On 19.06.2023 04:07, Liu, Hongtao wrote:
>> -----Original Message-----
>> From: Jan Beulich <jbeulich@suse.com>
>> Sent: Friday, June 16, 2023 2:22 PM
>>
>> --- a/gcc/config/i386/sse.md
>> +++ b/gcc/config/i386/sse.md
>> @@ -12597,11 +12597,11 @@
>> (set_attr "mode" "<sseinsnmode>")])
>>
>> (define_insn "*<avx512>_vternlog<mode>_all"
>> - [(set (match_operand:V 0 "register_operand" "=v")
>> + [(set (match_operand:V 0 "register_operand" "=v,v")
>> (unspec:V
>> - [(match_operand:V 1 "register_operand" "0")
>> - (match_operand:V 2 "register_operand" "v")
>> - (match_operand:V 3 "bcst_vector_operand" "vmBr")
>> + [(match_operand:V 1 "register_operand" "0,0")
>> + (match_operand:V 2 "register_operand" "v,v")
>> + (match_operand:V 3 "bcst_vector_operand" "vBr,m")
>> (match_operand:SI 4 "const_0_to_255_operand")]
>> UNSPEC_VTERNLOG))]
>> "TARGET_AVX512F
> Change condition to <MODE_SIZE> == 64 || TARGET_AVX512VL || (TARGET_AVX512F && !TARGET_PREFER_AVX256)
May I ask why you think this is necessary?

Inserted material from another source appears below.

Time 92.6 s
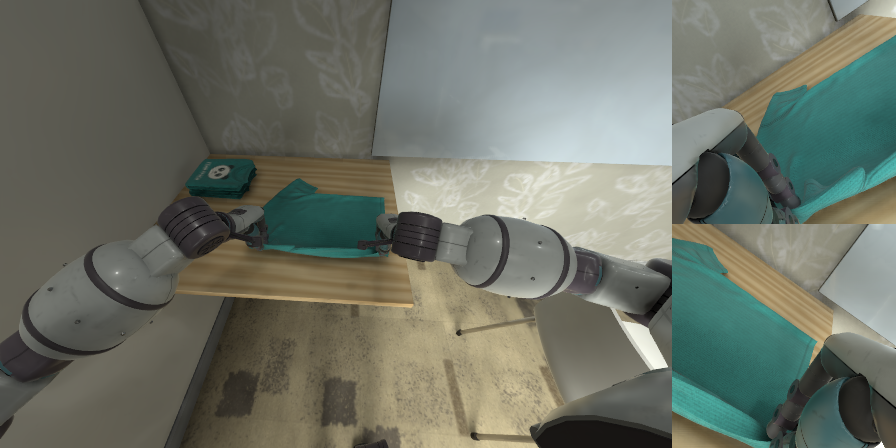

The condition of the insn
already wasn't in sync with the condition used in all three splitters,
and I didn't see any reason why now they would need to be brought in
sync. First and foremost because of the use of the UNSPEC (equally
before and after this patch).
Furthermore, isn't it the case that I'm already mostly expressing
this with the "enabled" attribute? At the very least I think I
should drop that again then if following your request?
> Also please add a testcase for case TARGET_AVX512F && !TARGET_PREFER_AVX256.

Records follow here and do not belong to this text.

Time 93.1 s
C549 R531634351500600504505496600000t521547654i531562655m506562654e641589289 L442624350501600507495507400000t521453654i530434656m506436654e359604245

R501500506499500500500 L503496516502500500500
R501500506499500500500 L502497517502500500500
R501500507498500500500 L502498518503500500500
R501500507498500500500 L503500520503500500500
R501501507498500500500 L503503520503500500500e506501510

Especially in a case like this one I'm wondering about the usefulness
of a contrived testcase: It won't test more than one minor sub-case of
the whole set of constructs covered here. But well, here as well as
for the other change I'll invent something.
Jan
On Mon, Jun 19, 2023 at 3:09 PM Jan Beulich via Gcc-patches
<gcc-patches@gcc.gnu.org> wrote:
>
> On 19.06.2023 04:07, Liu, Hongtao wrote:
> >> -----Original Message-----
> >> From: Jan Beulich <jbeulich@suse.com>
> >> Sent: Friday, June 16, 2023 2:22 PM
> >>
> >> --- a/gcc/config/i386/sse.md
> >> +++ b/gcc/config/i386/sse.md
> >> @@ -12597,11 +12597,11 @@
> >> (set_attr "mode" "<sseinsnmode>")])
> >>
> >> (define_insn "*<avx512>_vternlog<mode>_all"
> >> - [(set (match_operand:V 0 "register_operand" "=v")
> >> + [(set (match_operand:V 0 "register_operand" "=v,v")
> >> (unspec:V
> >> - [(match_operand:V 1 "register_operand" "0")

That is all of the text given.